Disclaimer: This is a work of transformative fiction based on JRR Tolkien’s creation, done purely for enjoyment. No infringement is intended and no money is being made.
Notes: Written for the Hero's Journey Matryoshka Challenge. My starting point had been something completely different, but the story asked for new angles and multiple re-writing so often that I lost count. By now, it has developped into something completely different than the original idea, but needed to be written as it is.
Many thanks to curiouswombat for beta-reading! All remaining mistakes are my own.

 

Fanwork Information

Summary:

As he walks, water is bringing back memories.

 

Major Characters: Maglor

Major Relationships:

Artwork Type: No artwork type listed

Genre: Drama, General

Challenges:

Rating: Teens

Warnings: Creator Chooses Not to Warn

Chapters: 1 Word Count: 646
Posted on 24 June 2017 Updated on 24 June 2017

This fanwork is a work in progress.

I. - Waves

The first prompt I was given was: A day in the life: Within the first 1,000 words of your story, show what ordinary, everyday life looks like for a main character in your story. Once you reach 1,000 words, open the next prompt.

Read I. - Waves

The cries of gulls woke him. Some mornings it was gulls; some mornings just the sea. He lay still, eyes closed, listening. Waves were rolling up the beach, gentle waves, moving the pebbles with a soft swishing sound. A familiar sound, like - music? He was not sure. He remembered music; but there was also so much he had forgotten, and sometimes he could not tell if he remembered correctly. The waves evoked another memory, of somebody floating in the water, long hair streaming behind, unfathomable eyes the colour of the sea. Sounds, like the swishing pebbles, the waves, and the wind. A voice, barely distinguishable from the sound of water, joining him in song. A voice he had known since he was small. He remembered listening to it on another beach and, later, at the day of the blood. But that memory would not come.

He opened his eyes. It was early still, the sun sending her first rays over the horizon, and the air was fresh and cool. The sky was painted in colours both soft and yet so inense that they hurt, but it was a good kind of pain, a pain that wanted him to do something. But he could not remember what this was either. With a sigh, he sat up, wondering faintly why he did not remember so many things. At least, by now, he did remember some.

Before, there had been just a grey fog. But one day, he had realised that there _was_ fog, and then it went away, gradually, returning memories to him. His sense of self. His name. Maglor. He was Maglor. Hunger and thirst. Tiredness. The fog was gone now, at least he thought it was, and more memories returned to him every day. He noticed the passing of time again, separated in days and in nights. He slept when it was dark and, when it was light, he walked. Found water, found food, although not much; he could not bear to eat anything that lived, and there was not much else. Moss, seeds and sometimes berries or mushrooms, and seaweed, grass or bark when he found nothing else. Later, he remembered roots, and found himself a stick to dig for them. He remembered eggs, and he ate one, but then he remembered that they were alive as well.

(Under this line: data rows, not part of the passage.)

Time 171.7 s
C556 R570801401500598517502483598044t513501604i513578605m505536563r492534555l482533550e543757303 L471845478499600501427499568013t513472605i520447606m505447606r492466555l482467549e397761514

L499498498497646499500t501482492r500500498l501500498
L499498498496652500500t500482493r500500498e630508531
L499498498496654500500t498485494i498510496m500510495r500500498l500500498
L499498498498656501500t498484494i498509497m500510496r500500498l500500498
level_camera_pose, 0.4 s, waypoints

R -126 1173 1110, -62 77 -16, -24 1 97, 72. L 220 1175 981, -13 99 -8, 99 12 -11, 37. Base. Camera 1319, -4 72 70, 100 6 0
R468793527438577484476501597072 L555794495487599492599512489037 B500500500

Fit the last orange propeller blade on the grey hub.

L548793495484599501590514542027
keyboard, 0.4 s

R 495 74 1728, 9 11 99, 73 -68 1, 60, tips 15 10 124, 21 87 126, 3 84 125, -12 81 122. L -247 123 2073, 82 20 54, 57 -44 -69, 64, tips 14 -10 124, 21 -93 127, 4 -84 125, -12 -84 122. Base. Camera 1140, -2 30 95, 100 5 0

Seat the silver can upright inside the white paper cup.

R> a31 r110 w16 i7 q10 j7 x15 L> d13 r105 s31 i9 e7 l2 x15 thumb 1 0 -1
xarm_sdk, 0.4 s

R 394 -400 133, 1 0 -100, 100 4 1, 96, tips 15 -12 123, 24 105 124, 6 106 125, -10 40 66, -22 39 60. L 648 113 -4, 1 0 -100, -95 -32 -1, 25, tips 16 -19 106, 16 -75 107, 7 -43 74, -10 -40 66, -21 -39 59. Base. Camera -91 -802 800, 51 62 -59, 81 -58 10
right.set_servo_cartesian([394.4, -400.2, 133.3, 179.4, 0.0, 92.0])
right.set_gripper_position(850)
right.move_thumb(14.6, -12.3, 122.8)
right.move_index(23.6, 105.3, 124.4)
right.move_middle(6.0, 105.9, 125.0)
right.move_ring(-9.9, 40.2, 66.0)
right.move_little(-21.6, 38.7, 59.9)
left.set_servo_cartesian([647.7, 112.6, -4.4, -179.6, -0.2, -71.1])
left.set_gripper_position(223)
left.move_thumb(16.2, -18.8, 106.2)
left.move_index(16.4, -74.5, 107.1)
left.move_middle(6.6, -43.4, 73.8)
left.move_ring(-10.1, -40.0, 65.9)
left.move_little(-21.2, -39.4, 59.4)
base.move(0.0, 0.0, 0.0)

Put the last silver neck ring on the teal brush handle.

A pang of hunger brought him back to the present. The gull was sitting at his feet, staring at him with a tilted head, and when their eyes met, jabbed at. Maglor jumped up, cursing softly, and shooed the gull away. There was some blood, but it did not scare him now, and he walked into the water to wash it away, and wash his face and hands.

Then he started off along the beach, as he did every day. Walking, watching, observing the sea and the sky, forever changing and yet somehow always the same. Finding food when hunger pained him, resting when he grew tired. Waiting for more memories to return. Waiting for familiar places to turn up, although he had no knowledge where he was, and if there still existed any familiar places, or all were gone under the sea. Waiting for the fragments of his old life to come together.

He remembered the sound of the pebbles swishing in the waves, and a song rose inside, strong and sad and beautiful. He sang.